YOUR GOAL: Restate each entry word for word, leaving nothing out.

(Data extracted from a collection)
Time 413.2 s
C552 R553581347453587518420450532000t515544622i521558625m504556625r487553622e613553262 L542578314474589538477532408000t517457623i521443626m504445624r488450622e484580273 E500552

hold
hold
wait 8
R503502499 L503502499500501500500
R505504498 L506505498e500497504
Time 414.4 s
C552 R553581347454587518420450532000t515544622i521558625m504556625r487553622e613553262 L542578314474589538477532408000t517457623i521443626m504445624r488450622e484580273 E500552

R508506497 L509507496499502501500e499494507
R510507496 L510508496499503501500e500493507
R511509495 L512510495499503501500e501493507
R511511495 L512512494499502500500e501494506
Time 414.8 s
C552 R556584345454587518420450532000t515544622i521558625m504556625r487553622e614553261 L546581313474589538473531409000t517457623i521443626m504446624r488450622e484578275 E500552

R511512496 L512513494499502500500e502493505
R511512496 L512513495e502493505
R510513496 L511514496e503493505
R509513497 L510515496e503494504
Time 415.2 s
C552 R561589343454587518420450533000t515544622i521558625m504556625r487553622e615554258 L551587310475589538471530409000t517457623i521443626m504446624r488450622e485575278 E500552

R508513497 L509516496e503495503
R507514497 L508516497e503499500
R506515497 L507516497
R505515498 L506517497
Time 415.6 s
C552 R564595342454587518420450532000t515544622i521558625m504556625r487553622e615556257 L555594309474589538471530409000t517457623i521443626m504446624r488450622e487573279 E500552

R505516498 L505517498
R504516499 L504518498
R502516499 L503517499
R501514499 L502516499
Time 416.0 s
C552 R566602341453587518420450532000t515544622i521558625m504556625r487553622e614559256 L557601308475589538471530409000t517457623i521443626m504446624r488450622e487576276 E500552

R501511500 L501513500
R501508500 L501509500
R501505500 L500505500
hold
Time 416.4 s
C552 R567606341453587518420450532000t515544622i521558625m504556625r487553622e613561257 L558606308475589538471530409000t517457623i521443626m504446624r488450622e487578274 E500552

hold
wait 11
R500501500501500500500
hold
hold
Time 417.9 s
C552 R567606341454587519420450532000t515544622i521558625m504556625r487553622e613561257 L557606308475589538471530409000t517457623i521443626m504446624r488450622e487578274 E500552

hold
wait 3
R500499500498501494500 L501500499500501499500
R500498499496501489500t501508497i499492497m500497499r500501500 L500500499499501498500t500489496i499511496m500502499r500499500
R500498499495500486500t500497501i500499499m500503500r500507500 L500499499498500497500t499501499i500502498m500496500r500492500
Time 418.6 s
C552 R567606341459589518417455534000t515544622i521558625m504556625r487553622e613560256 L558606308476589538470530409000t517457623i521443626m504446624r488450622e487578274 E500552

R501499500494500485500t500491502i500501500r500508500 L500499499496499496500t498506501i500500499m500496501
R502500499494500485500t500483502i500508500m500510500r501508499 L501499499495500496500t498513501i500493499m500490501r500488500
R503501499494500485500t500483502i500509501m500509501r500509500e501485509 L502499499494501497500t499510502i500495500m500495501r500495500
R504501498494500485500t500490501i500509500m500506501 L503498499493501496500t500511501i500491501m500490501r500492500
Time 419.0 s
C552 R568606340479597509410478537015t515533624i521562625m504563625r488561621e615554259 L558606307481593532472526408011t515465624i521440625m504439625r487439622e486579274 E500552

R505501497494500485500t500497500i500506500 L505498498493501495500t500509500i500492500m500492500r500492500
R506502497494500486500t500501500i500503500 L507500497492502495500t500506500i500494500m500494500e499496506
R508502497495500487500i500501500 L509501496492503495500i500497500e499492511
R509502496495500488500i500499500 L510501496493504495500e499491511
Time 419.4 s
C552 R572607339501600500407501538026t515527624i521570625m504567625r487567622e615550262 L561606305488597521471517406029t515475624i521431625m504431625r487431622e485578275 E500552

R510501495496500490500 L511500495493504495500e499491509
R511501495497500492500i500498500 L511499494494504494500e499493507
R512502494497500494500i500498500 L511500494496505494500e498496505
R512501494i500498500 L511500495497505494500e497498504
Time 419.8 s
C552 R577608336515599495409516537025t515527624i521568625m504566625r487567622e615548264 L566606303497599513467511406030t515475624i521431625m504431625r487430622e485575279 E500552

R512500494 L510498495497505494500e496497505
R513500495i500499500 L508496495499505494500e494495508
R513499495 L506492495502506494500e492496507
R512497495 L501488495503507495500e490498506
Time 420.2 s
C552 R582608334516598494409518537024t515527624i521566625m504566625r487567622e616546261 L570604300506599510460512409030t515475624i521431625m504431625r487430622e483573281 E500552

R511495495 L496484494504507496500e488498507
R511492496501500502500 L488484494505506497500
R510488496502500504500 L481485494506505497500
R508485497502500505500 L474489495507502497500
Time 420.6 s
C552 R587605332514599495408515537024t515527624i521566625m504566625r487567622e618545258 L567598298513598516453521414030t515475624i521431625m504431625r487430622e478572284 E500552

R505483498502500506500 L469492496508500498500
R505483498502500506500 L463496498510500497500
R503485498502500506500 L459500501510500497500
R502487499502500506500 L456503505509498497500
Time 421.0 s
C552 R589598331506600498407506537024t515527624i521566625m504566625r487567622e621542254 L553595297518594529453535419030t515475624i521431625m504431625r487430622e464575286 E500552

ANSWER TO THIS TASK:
Time 413.2 s
C552 R553581347453587518420450532000t515544622i521558625m504556625r487553622e613553262 L542578314474589538477532408000t517457623i521443626m504445624r488450622e484580273 E500552

hold
hold
wait 8
R503502499 L503502499500501500500
R505504498 L506505498e500497504
Time 414.4 s
C552 R553581347454587518420450532000t515544622i521558625m504556625r487553622e613553262 L542578314474589538477532408000t517457623i521443626m504445624r488450622e484580273 E500552

R508506497 L509507496499502501500e499494507
R510507496 L510508496499503501500e500493507
R511509495 L512510495499503501500e501493507
R511511495 L512512494499502500500e501494506
Time 414.8 s
C552 R556584345454587518420450532000t515544622i521558625m504556625r487553622e614553261 L546581313474589538473531409000t517457623i521443626m504446624r488450622e484578275 E500552

R511512496 L512513494499502500500e502493505
R511512496 L512513495e502493505
R510513496 L511514496e503493505
R509513497 L510515496e503494504
Time 415.2 s
C552 R561589343454587518420450533000t515544622i521558625m504556625r487553622e615554258 L551587310475589538471530409000t517457623i521443626m504446624r488450622e485575278 E500552

R508513497 L509516496e503495503
R507514497 L508516497e503499500
R506515497 L507516497
R505515498 L506517497
Time 415.6 s
C552 R564595342454587518420450532000t515544622i521558625m504556625r487553622e615556257 L555594309474589538471530409000t517457623i521443626m504446624r488450622e487573279 E500552

R505516498 L505517498
R504516499 L504518498
R502516499 L503517499
R501514499 L502516499
Time 416.0 s
C552 R566602341453587518420450532000t515544622i521558625m504556625r487553622e614559256 L557601308475589538471530409000t517457623i521443626m504446624r488450622e487576276 E500552

R501511500 L501513500
R501508500 L501509500
R501505500 L500505500
hold
Time 416.4 s
C552 R567606341453587518420450532000t515544622i521558625m504556625r487553622e613561257 L558606308475589538471530409000t517457623i521443626m504446624r488450622e487578274 E500552

hold
wait 11
R500501500501500500500
hold
hold
Time 417.9 s
C552 R567606341454587519420450532000t515544622i521558625m504556625r487553622e613561257 L557606308475589538471530409000t517457623i521443626m504446624r488450622e487578274 E500552

hold
wait 3
R500499500498501494500 L501500499500501499500
R500498499496501489500t501508497i499492497m500497499r500501500 L500500499499501498500t500489496i499511496m500502499r500499500
R500498499495500486500t500497501i500499499m500503500r500507500 L500499499498500497500t499501499i500502498m500496500r500492500
Time 418.6 s
C552 R567606341459589518417455534000t515544622i521558625m504556625r487553622e613560256 L558606308476589538470530409000t517457623i521443626m504446624r488450622e487578274 E500552

R501499500494500485500t500491502i500501500r500508500 L500499499496499496500t498506501i500500499m500496501
R502500499494500485500t500483502i500508500m500510500r501508499 L501499499495500496500t498513501i500493499m500490501r500488500
R503501499494500485500t500483502i500509501m500509501r500509500e501485509 L502499499494501497500t499510502i500495500m500495501r500495500
R504501498494500485500t500490501i500509500m500506501 L503498499493501496500t500511501i500491501m500490501r500492500
Time 419.0 s
C552 R568606340479597509410478537015t515533624i521562625m504563625r488561621e615554259 L558606307481593532472526408011t515465624i521440625m504439625r487439622e486579274 E500552

R505501497494500485500t500497500i500506500 L505498498493501495500t500509500i500492500m500492500r500492500
R506502497494500486500t500501500i500503500 L507500497492502495500t500506500i500494500m500494500e499496506
R508502497495500487500i500501500 L509501496492503495500i500497500e499492511
R509502496495500488500i500499500 L510501496493504495500e499491511
Time 419.4 s
C552 R572607339501600500407501538026t515527624i521570625m504567625r487567622e615550262 L561606305488597521471517406029t515475624i521431625m504431625r487431622e485578275 E500552

R510501495496500490500 L511500495493504495500e499491509
R511501495497500492500i500498500 L511499494494504494500e499493507
R512502494497500494500i500498500 L511500494496505494500e498496505
R512501494i500498500 L511500495497505494500e497498504
Time 419.8 s
C552 R577608336515599495409516537025t515527624i521568625m504566625r487567622e615548264 L566606303497599513467511406030t515475624i521431625m504431625r487430622e485575279 E500552

R512500494 L510498495497505494500e496497505
R513500495i500499500 L508496495499505494500e494495508
R513499495 L506492495502506494500e492496507
R512497495 L501488495503507495500e490498506
Time 420.2 s
C552 R582608334516598494409518537024t515527624i521566625m504566625r487567622e616546261 L570604300506599510460512409030t515475624i521431625m504431625r487430622e483573281 E500552

R511495495 L496484494504507496500e488498507
R511492496501500502500 L488484494505506497500
R510488496502500504500 L481485494506505497500
R508485497502500505500 L474489495507502497500
Time 420.6 s
C552 R587605332514599495408515537024t515527624i521566625m504566625r487567622e618545258 L567598298513598516453521414030t515475624i521431625m504431625r487430622e478572284 E500552

R505483498502500506500 L469492496508500498500
R505483498502500506500 L463496498510500497500
R503485498502500506500 L459500501510500497500
R502487499502500506500 L456503505509498497500
Time 421.0 s
C552 R589598331506600498407506537024t515527624i521566625m504566625r487567622e621542254 L553595297518594529453535419030t515475624i521431625m504431625r487430622e464575286 E500552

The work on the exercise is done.